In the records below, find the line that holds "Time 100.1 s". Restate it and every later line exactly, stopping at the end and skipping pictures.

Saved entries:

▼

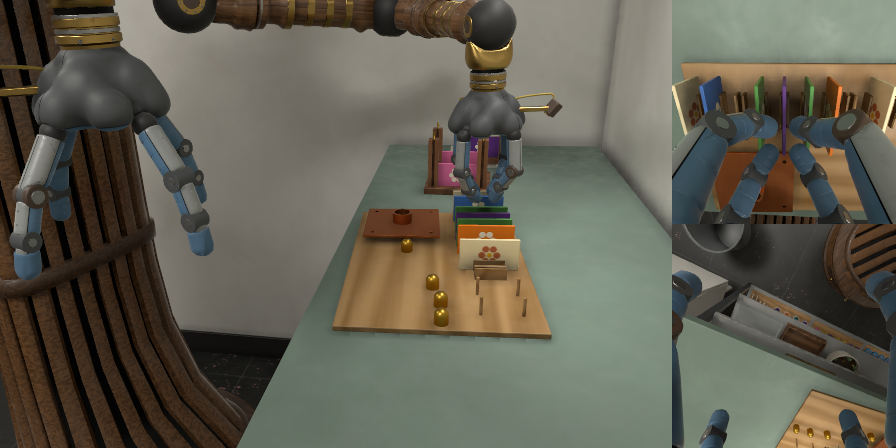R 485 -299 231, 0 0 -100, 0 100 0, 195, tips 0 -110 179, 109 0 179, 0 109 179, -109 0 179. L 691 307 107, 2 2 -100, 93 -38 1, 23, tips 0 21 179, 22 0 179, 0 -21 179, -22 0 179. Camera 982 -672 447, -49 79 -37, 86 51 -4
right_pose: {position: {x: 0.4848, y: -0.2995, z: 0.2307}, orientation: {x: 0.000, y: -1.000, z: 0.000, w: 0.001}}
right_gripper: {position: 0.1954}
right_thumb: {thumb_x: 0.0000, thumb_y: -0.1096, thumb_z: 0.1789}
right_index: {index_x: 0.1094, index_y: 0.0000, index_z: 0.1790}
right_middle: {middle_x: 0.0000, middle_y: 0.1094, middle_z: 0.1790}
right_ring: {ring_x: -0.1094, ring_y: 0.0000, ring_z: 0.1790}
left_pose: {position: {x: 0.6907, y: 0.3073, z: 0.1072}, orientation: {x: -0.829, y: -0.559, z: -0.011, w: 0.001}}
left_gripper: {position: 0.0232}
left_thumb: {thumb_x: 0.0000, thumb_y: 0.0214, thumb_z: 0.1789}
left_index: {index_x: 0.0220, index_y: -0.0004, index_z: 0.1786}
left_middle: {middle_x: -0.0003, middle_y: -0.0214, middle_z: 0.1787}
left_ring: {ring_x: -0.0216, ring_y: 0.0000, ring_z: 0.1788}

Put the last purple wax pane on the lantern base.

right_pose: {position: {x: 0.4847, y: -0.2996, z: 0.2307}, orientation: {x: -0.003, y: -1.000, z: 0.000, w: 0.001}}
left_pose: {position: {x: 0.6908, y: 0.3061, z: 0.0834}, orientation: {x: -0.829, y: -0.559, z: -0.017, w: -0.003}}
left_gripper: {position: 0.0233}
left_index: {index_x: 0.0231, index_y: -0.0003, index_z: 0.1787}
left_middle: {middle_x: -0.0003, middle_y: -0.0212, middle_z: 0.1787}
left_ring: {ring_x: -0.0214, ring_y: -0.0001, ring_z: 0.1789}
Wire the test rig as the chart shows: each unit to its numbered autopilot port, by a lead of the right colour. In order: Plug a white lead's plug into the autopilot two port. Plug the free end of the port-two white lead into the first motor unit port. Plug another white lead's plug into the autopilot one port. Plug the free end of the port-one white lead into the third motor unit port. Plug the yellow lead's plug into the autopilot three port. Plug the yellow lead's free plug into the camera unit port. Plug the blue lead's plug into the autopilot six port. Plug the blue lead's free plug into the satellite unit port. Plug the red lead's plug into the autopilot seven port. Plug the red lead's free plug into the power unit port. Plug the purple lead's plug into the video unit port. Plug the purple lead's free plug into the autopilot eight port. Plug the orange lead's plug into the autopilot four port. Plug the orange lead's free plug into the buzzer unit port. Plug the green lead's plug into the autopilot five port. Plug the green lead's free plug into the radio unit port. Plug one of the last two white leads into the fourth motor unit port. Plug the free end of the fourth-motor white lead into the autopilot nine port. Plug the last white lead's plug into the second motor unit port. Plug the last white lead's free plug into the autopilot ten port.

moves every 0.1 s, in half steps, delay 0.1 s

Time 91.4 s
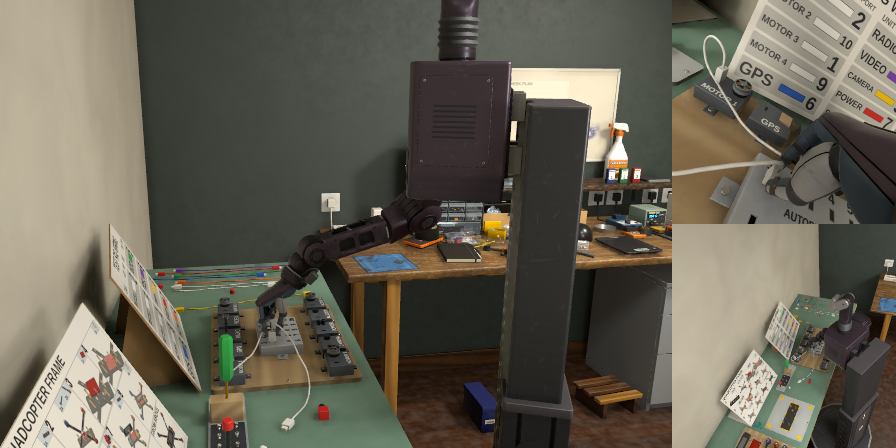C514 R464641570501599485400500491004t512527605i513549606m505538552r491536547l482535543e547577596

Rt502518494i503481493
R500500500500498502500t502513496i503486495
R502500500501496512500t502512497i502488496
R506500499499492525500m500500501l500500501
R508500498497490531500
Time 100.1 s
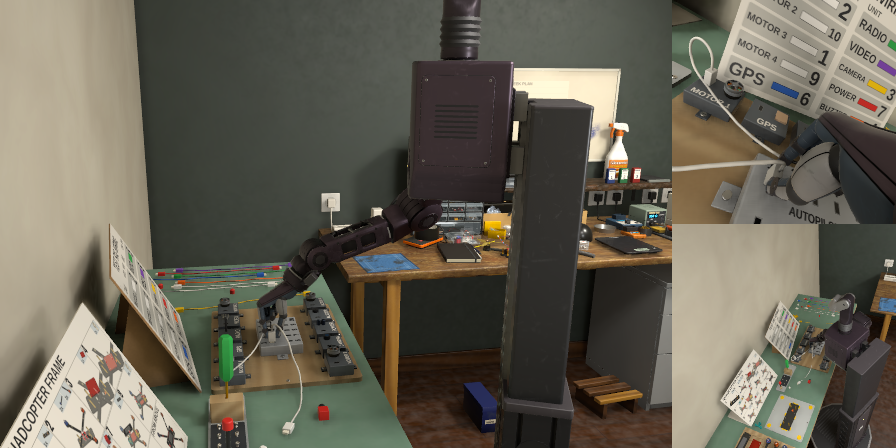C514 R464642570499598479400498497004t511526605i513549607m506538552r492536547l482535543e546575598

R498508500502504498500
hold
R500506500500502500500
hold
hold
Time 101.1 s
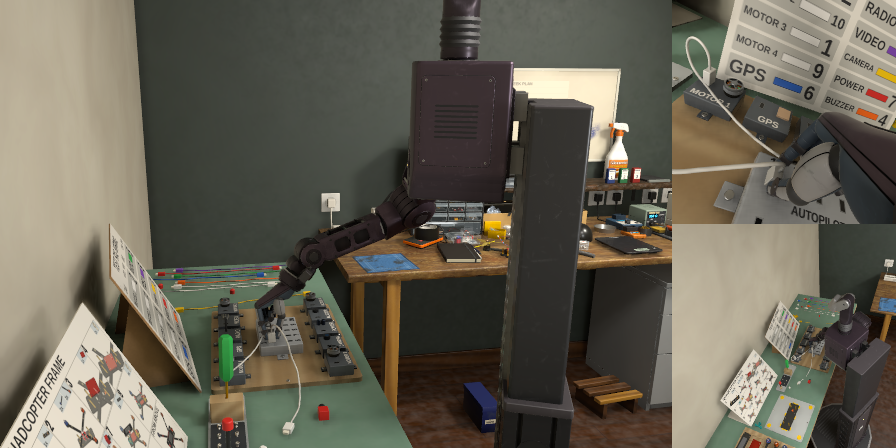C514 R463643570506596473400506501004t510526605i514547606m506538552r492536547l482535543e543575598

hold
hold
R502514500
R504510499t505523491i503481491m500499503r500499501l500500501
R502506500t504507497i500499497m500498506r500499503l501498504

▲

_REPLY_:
Time 100.1 s
C514 R464642570499598479400498497004t511526605i513549607m506538552r492536547l482535543e546575598

R498508500502504498500
hold
R500506500500502500500
hold
hold
Time 101.1 s
C514 R463643570506596473400506501004t510526605i514547606m506538552r492536547l482535543e543575598

hold
hold
R502514500
R504510499t505523491i503481491m500499503r500499501l500500501
R502506500t504507497i500499497m500498506r500499503l501498504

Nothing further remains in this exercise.